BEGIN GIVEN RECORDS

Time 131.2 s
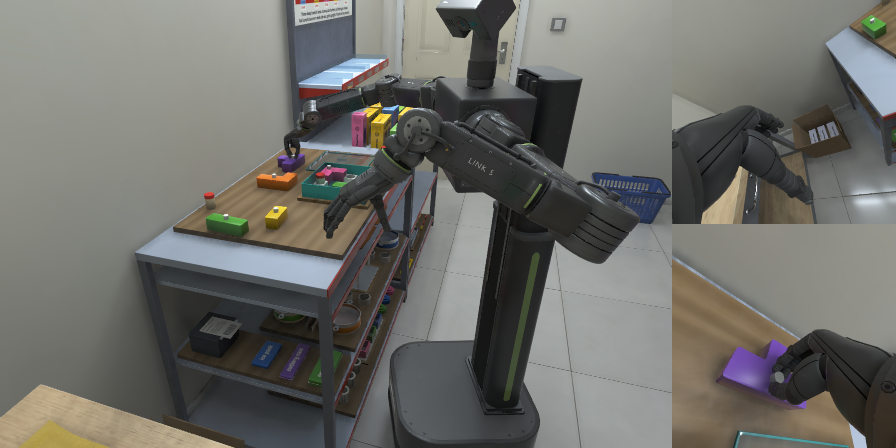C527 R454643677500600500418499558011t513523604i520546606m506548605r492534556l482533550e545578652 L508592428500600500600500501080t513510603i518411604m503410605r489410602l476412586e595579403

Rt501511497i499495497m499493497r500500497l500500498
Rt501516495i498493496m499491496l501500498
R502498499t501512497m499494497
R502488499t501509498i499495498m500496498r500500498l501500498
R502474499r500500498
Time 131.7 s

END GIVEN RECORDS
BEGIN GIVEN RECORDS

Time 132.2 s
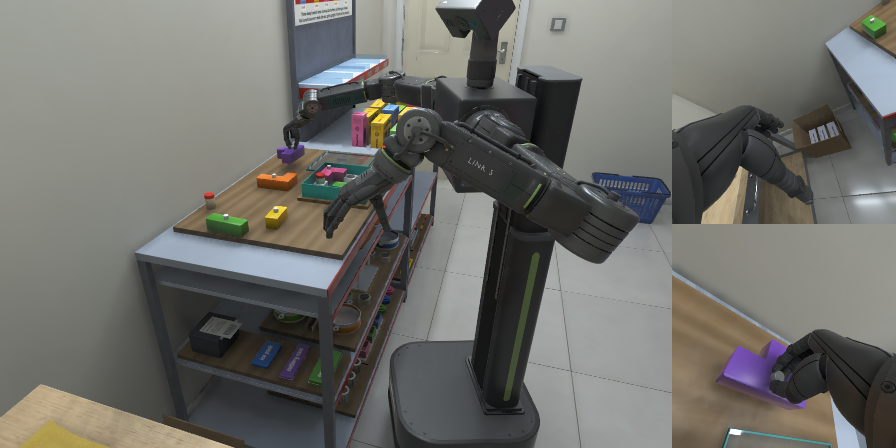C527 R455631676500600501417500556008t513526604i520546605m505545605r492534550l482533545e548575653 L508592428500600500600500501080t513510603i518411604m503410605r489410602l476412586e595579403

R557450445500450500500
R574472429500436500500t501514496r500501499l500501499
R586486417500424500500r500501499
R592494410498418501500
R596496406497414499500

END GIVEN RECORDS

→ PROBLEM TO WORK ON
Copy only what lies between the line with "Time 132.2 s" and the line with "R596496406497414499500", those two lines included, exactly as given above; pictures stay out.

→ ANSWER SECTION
Time 132.2 s
C527 R455631676500600501417500556008t513526604i520546605m505545605r492534550l482533545e548575653 L508592428500600500600500501080t513510603i518411604m503410605r489410602l476412586e595579403

R557450445500450500500
R574472429500436500500t501514496r500501499l500501499
R586486417500424500500r500501499
R592494410498418501500
R596496406497414499500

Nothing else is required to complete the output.